Glossary
seo

Subdomain

Definition

A prefix added before your main domain, like blog.example.com. Creates a separate section that search engines may treat as a distinct website.

What is a Subdomain?

A subdomain is a prefix added to your main domain, creating what appears to be a separate section or site. In "blog.example.com", "blog" is the subdomain. Common examples include:

  • blog.company.com
  • shop.company.com
  • support.company.com
  • app.company.com

Subdomains vs Subfolders

The key difference is how search engines treat them:

Subdomain Subfolder
URL example blog.company.com company.com/blog
SEO authority Separate from main site Shares main site authority
Technical setup Separate hosting possible Same hosting as main site
Analytics May need separate tracking Same tracking

The SEO Debate

Google has stated they're generally good at associating subdomains with main domains, but SEO research often shows subfolders performing better for content that should boost your main site's authority.

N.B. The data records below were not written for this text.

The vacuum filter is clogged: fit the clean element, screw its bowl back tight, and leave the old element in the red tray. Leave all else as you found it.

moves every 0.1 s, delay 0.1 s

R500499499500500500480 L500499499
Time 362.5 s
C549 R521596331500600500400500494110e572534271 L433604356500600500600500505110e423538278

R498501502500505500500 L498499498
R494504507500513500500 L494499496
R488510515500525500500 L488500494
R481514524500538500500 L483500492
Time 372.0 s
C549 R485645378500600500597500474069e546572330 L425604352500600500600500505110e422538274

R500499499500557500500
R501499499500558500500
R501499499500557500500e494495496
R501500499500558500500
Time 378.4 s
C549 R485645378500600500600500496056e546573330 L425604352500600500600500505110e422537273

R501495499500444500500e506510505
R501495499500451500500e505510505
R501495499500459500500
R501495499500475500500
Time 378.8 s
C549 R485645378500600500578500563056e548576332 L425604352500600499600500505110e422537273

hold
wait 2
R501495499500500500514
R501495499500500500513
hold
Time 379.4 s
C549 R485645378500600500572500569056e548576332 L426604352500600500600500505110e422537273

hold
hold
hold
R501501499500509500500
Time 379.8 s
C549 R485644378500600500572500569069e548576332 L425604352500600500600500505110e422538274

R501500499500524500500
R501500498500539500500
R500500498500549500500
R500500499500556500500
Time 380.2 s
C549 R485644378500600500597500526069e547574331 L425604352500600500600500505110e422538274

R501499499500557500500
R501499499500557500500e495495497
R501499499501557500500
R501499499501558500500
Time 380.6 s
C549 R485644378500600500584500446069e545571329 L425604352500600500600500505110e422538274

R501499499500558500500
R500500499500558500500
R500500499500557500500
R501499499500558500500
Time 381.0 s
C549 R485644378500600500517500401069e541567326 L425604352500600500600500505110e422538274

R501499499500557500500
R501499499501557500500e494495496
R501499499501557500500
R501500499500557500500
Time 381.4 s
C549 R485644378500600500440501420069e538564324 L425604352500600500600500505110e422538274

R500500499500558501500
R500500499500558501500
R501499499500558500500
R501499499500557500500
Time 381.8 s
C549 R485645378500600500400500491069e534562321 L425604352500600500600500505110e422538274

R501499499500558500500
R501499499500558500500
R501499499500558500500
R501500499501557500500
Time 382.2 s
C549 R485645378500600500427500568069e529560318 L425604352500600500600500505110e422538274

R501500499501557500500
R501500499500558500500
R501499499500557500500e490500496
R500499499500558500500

The argument for subfolders: all content on company.com/blog builds authority for company.com. With blog.company.com, that authority might not transfer as effectively.

When Subdomains Make Sense

  • Completely different applications (app.company.com)
  • Different technical requirements
  • Separate business units that shouldn't share authority
  • International sites (uk.company.com)
  • Very large sites with distinct sections

When to Use Subfolders Instead

For most businesses, keep your blog, resources, and service pages on subfolders (company.com/blog, company.com/services). This consolidates authority and is simpler to manage.

Unless you have a specific technical or business reason for a subdomain, subfolders are usually the better SEO choice.